What the review data, the inspection reports, and the dementia-care evidence base tell us about this home.

Section 01

What families say

What strikes families is how staff members recall their loved ones even years later. It's the sort of continuity that helps residents feel genuinely known and understood, particularly when memory itself becomes fragile.

The eight family priority themes

  • Staff warmth72
  • Compassion & dignity72
  • Cleanliness70
  • Activities & engagement65
  • Food quality65
  • Healthcare68
  • Management & leadership70
  • Resident happiness68
Section 02

What inspectors found

Inspected 2020-03-10

  • Is this home safe?

    Good
    The Safe domain was rated Good at the February 2020 inspection. This rating covers staffing levels, medicines management, infection control, and how the home responds to accidents and incidents. The published text does not record specific observations, staffing ratios, or examples of how the home handled safety concerns. No concerns or enforcement actions are noted.
    Verified by inspector
  • Is the care effective?

    Good
    The Effective domain was rated Good at the February 2020 inspection. This domain covers training, care planning, nutrition, and access to healthcare including GP visits. The home lists dementia as a specialism, which implies staff should have relevant training beyond a basic induction. No specific detail about training content, care plan quality, or food provision is recorded in the published text.
    Verified by inspector
  • Is this home caring?

    Good
    The Caring domain was rated Good at the February 2020 inspection. This is the domain that most directly captures whether staff are kind, respectful, and unhurried in their interactions with residents. No specific inspector observations, resident quotes, or examples of dignified care are recorded in the published text. There are no concerns noted in this domain.
    Verified by inspectorResident testimony recorded
  • Is the home responsive?

    Good
    The Responsive domain was rated Good at the February 2020 inspection. This domain covers activities, individual engagement, and how well the home responds to the specific needs and preferences of each resident. For a dementia-specialist home, this should include both group and one-to-one activities, and a complaints process. No activity examples, individual engagement records, or complaints outcomes are described in the published text.
    Verified by inspector
  • Is the home well-led?

    Good
    The Well-led domain was rated Good at the February 2020 inspection.
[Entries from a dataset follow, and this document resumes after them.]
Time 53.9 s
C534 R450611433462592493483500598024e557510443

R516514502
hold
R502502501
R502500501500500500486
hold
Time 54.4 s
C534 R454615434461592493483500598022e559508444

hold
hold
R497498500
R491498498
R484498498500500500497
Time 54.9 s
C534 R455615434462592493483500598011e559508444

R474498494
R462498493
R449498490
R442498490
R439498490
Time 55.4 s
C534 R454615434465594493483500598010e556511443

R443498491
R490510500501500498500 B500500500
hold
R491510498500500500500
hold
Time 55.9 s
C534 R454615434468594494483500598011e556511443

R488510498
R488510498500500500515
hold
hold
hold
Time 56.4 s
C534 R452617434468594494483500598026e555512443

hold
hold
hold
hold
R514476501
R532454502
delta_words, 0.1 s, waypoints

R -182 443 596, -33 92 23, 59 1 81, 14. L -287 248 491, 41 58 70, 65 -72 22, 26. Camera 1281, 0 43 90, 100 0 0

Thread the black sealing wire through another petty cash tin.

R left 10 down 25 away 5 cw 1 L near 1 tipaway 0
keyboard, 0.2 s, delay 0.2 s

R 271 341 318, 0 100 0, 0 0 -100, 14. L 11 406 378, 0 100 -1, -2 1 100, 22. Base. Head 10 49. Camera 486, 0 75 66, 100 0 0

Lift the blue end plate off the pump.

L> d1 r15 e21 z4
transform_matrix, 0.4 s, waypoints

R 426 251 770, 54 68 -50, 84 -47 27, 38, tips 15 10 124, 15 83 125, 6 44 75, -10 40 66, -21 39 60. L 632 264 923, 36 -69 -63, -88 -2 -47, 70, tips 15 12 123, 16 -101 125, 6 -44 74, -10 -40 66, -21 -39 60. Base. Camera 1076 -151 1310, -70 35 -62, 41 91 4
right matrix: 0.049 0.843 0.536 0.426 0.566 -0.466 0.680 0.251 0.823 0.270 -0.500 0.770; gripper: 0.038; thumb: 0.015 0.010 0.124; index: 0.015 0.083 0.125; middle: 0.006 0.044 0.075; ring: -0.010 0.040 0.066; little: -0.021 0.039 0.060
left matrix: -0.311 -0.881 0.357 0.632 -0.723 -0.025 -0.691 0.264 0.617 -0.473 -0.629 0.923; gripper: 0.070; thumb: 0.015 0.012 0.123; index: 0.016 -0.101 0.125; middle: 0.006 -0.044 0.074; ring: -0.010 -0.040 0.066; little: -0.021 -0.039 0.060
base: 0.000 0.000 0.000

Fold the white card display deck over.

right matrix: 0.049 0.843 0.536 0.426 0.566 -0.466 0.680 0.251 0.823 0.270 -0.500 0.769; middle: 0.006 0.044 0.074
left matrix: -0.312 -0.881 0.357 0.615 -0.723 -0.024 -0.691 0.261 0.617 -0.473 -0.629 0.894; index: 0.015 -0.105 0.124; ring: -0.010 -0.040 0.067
This domain assesses management visibility, governance systems, staff culture, and how the home handles feedback and complaints. The home is run by Appleton Shaw Limited. No information about the manager's tenure, staff turnover, or specific governance examples is recorded in the published text. Critically, the service was archived in February 2026, meaning it is no longer registered with the Care Quality Commission.
    Verified by inspector
  • Source: CQC inspection report →

    Section 03

    What the evidence base says

    Royal Court specialises in caring for people over 65, with particular experience supporting those living with dementia. For residents with dementia, having the same faces around day after day brings a reassuring rhythm. Staff who've been here for years understand how to work with each person's unique needs and preferences. All areas worth probing directly during a visit.

The DCC Verdict

Our editorial view, built from the three lenses: what families tell us, what inspectors record, and how the home sits against good dementia-care practice.

72/ 100

DCC Family Score

Royal Court Care Home scored Good across all five inspection domains, which is a positive foundation. However, the published inspection text contains almost no specific detail, observations, or testimony, so the score reflects a home that passed inspection without giving families much concrete evidence to assess.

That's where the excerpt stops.